Crystallization of Enantiomerically Pure Proteins from Quasi-Racemic Mixtures: Structure Determination by X-Ray Diffraction of Isotope-Labeled Ester Insulin and Human Insulin.

作者信息

Mandal Kalyaneswar, Dhayalan Balamurugan, Avital-Shmilovici Michal, Tokmakoff Andrei, Kent Stephen B H

机构信息

Department of Chemistry, University of Chicago, 929 East 57th Street, Chicago, IL, 60637, USA.

出版信息

Chembiochem. 2016 Mar 2;17(5):421-5. doi: 10.1002/cbic.201500600. Epub 2016 Feb 10.

Abstract

As a part of a program aimed towards the study of the dynamics of human insulin-protein dimer formation using two-dimensional infrared spectroscopy, we used total chemical synthesis to prepare stable isotope labeled [(1-(13) C=(18) O)Phe(B24) )] human insulin, via [(1-(13) C=(18) O)Phe(B24) )] ester insulin as a key intermediate product that facilitates folding of the synthetic protein molecule (see preceding article).

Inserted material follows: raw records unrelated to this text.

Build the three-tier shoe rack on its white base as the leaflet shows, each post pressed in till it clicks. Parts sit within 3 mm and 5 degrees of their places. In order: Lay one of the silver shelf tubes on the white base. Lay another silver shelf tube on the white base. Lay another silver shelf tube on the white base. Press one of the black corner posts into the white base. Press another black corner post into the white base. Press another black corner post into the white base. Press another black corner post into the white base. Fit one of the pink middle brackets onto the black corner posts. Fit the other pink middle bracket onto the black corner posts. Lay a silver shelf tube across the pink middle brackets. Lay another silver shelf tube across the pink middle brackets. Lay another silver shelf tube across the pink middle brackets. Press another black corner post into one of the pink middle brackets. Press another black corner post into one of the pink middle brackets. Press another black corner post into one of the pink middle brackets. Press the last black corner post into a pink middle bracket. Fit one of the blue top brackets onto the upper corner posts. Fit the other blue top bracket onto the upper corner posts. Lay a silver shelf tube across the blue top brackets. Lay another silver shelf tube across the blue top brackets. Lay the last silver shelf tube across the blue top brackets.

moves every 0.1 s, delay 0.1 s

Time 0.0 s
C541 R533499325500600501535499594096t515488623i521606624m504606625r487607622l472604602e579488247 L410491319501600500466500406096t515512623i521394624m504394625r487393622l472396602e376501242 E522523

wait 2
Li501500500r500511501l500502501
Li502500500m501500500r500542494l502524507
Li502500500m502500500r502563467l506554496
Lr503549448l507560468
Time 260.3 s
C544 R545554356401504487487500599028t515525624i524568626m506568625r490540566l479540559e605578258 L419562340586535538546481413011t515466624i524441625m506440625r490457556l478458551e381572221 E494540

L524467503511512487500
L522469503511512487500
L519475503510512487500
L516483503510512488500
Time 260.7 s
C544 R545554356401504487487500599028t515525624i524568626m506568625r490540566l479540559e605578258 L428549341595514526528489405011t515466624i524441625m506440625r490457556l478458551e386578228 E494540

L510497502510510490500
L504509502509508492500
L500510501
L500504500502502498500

Here, we describe the crystal structure of the synthetic isotope-labeled ester insulin intermediate and the product synthetic human insulin. Additionally, we present our observations on hexamer formation with these two proteins in the absence of phenol derivatives and/or Zn metal ions. We also describe and discuss the fractional crystallization of quasi-racemic protein mixtures containing each of these two synthetic proteins.

摘要

作为利用二维红外光谱研究人胰岛素 - 蛋白质二聚体形成动力学的项目的一部分,我们采用全化学合成法,通过[(1-(13)C=(18)O)Phe(B24))]酯胰岛素作为促进合成蛋白质分子折叠的关键中间产物,制备稳定同位素标记的[(1-(13)C=(18)O)Phe(B24))]人胰岛素(见前文)。在此,我们描述了合成同位素标记的酯胰岛素中间体和产物合成人胰岛素的晶体结构。此外,我们展示了在不存在酚类衍生物和/或锌金属离子的情况下,这两种蛋白质形成六聚体的观察结果。我们还描述并讨论了包含这两种合成蛋白质的准外消旋蛋白质混合物的分步结晶。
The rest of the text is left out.